Il caso della difformità parziale dal permesso di costruire per le nuove costruzioni è invece previsto e regolato dall’art. 34 del TUE. Si tratta una categoria residuale, la cui nozione è stata ulteriormente chiarita dalla giurisprudenza amministrativa.

Il concetto di parziale difformità presuppone che un determinato intervento costruttivo, pur se contemplato dal titolo autorizzatorio rilasciato dall’autorità amministrativa, venga realizzato secondo modalità diverse da quelle previste e autorizzate a livello progettuale, come si desume in negativo dall’art. 31, d.P.R. n. 380 del 2001.

In base alla norma infatti, mentre si è in presenza di difformità totale del manufatto o di variazioni essenziali, sanzionabili con la demolizione, quando i lavori riguardino un’opera diversa da quella prevista dall’atto di concessione per conformazione, strutturazione, destinazione, ubicazione, si configura la difformità parziale quando le modificazioni incidano su elementi particolari e non essenziali della costruzione e si concretizzino in divergenze qualitative e quantitative non incidenti sulle strutture essenziali dell’opera.

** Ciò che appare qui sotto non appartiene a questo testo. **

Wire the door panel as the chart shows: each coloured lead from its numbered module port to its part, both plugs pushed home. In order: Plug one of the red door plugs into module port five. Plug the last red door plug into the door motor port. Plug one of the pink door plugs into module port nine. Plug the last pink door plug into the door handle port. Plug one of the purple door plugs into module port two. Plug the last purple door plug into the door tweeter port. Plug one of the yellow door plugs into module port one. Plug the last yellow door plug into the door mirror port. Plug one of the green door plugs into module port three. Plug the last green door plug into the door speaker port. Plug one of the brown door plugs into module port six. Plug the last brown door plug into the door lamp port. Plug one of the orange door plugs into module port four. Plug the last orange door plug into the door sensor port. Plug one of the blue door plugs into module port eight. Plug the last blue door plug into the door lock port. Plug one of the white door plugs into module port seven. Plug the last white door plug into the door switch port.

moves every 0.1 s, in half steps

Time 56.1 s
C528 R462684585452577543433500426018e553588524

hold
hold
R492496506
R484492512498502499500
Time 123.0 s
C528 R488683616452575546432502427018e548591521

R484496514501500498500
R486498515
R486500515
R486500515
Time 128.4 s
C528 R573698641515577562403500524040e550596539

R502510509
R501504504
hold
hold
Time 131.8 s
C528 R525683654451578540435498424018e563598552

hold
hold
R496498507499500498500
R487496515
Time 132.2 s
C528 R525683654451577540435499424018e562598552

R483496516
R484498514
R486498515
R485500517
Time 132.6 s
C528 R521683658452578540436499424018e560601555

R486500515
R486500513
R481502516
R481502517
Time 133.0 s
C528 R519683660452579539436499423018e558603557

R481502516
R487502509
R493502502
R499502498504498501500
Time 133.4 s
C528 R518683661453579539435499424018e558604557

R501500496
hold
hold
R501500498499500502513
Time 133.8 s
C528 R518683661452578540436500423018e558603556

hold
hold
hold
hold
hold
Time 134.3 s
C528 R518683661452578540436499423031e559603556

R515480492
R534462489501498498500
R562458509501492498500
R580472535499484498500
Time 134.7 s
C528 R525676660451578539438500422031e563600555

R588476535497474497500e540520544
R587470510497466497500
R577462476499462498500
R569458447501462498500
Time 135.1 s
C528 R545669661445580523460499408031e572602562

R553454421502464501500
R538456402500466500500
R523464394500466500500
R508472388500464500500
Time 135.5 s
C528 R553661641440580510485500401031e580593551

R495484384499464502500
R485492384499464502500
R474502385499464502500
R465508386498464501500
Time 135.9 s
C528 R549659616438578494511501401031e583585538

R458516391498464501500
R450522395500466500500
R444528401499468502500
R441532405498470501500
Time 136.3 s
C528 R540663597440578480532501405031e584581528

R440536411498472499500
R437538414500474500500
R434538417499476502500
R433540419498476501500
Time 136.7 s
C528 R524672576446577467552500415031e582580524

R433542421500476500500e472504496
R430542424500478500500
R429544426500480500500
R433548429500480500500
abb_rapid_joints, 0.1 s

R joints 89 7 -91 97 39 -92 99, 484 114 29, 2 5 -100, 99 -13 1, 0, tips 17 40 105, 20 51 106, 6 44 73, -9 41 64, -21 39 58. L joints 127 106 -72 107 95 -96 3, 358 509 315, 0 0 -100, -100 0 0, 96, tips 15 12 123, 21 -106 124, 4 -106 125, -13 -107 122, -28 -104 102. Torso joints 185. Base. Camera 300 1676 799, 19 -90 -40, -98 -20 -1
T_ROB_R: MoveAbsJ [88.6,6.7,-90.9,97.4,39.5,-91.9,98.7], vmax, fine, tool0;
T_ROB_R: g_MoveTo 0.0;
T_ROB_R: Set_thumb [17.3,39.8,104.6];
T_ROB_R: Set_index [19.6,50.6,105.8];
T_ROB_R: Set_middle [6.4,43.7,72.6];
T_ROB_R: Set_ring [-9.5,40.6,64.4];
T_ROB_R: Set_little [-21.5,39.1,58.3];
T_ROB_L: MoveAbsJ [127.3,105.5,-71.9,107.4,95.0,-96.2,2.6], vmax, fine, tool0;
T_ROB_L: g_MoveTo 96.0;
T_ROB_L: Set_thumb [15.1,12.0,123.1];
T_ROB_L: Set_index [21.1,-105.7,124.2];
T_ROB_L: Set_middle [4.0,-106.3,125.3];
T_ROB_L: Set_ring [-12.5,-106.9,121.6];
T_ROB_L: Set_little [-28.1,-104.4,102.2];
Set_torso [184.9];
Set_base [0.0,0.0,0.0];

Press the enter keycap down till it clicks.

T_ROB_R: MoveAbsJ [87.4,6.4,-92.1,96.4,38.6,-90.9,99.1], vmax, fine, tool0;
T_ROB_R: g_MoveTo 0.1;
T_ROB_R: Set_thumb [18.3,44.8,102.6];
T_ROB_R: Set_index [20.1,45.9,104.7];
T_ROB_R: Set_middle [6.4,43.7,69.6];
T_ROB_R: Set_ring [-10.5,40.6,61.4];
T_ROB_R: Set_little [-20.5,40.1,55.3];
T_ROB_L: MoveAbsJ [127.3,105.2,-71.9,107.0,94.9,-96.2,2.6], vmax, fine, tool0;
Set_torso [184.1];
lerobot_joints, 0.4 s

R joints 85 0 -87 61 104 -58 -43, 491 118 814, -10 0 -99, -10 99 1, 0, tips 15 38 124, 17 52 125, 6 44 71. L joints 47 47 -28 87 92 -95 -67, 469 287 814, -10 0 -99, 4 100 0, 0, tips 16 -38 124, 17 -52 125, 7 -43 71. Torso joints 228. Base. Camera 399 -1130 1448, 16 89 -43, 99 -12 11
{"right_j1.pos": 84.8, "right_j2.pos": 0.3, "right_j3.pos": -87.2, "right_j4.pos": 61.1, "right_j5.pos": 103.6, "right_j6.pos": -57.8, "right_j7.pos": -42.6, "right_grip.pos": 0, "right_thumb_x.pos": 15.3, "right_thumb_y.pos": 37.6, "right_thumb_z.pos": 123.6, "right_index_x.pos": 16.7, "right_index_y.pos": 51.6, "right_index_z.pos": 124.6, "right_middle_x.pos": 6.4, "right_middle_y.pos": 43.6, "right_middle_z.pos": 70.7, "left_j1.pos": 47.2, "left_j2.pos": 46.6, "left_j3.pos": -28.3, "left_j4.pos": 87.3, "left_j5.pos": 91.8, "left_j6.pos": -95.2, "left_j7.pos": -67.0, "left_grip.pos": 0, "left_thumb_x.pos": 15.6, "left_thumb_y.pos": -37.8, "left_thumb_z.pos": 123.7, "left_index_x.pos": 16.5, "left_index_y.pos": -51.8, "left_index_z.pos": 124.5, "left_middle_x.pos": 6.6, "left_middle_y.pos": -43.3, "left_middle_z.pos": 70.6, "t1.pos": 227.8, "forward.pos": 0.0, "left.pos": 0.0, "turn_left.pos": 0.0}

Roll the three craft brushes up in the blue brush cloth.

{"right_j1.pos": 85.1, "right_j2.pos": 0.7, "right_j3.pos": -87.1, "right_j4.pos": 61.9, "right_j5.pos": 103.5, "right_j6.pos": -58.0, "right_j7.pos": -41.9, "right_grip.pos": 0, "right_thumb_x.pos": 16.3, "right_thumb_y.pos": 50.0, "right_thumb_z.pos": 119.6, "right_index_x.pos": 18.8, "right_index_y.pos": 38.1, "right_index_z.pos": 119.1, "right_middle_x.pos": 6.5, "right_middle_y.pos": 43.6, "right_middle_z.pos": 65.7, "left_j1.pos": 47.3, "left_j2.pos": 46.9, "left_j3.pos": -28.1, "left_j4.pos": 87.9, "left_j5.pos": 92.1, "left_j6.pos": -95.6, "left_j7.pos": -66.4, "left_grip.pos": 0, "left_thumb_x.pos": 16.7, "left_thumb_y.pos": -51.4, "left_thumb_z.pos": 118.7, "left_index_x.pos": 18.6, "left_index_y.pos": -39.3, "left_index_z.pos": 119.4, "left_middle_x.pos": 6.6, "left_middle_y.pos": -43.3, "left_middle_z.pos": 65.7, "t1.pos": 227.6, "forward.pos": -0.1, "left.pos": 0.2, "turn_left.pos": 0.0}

Ai fini sanzionatori, per gli interventi eseguiti in assenza di permesso di costruire, in totale difformità o con variazioni essenziali, va senz’altro disposta la demolizione delle opere abusive; per gli interventi eseguiti in parziale difformità dal permesso di costruire, la legge prevede la demolizione, a meno che, non potendo essa avvenire senza pregiudizio della parte eseguita in conformità, debba essere applicata una sanzione pecuniaria.

Le tolleranze

L’assenza di una compiuta definizione della categoria dei lavori ed interventi eseguiti in parziale difformità ha indotto il legislatore a fissare una soglia di rilevanza minima delle variazioni non costituenti illecito edilizio. Si tratta di quegli scostamenti dai parametri autorizzati di misura talmente contenuta da non potere essere considerati un illecito edilizio. Per questo è stata introdotta una soglia minima di rilevanza delle difformità parziali, che è esclusa «in presenza di violazioni di altezza, distacchi, cubatura o superficie coperta che non eccedano per singola unità immobiliare il 2 per cento delle misure progettuali» (comma 2-ter).

Tale disposizione non opera nel caso di interventi su immobili “vincolati” eseguiti in difformità dalle autorizzazioni rilasciate ai sensi del D.lgs. 22 gennaio 2004, n. 42. Ovviamente, inoltre, la disposizione opera unicamente nei rapporti con l’amministrazione, senza interferire con i rapporti privatistici di vicinato.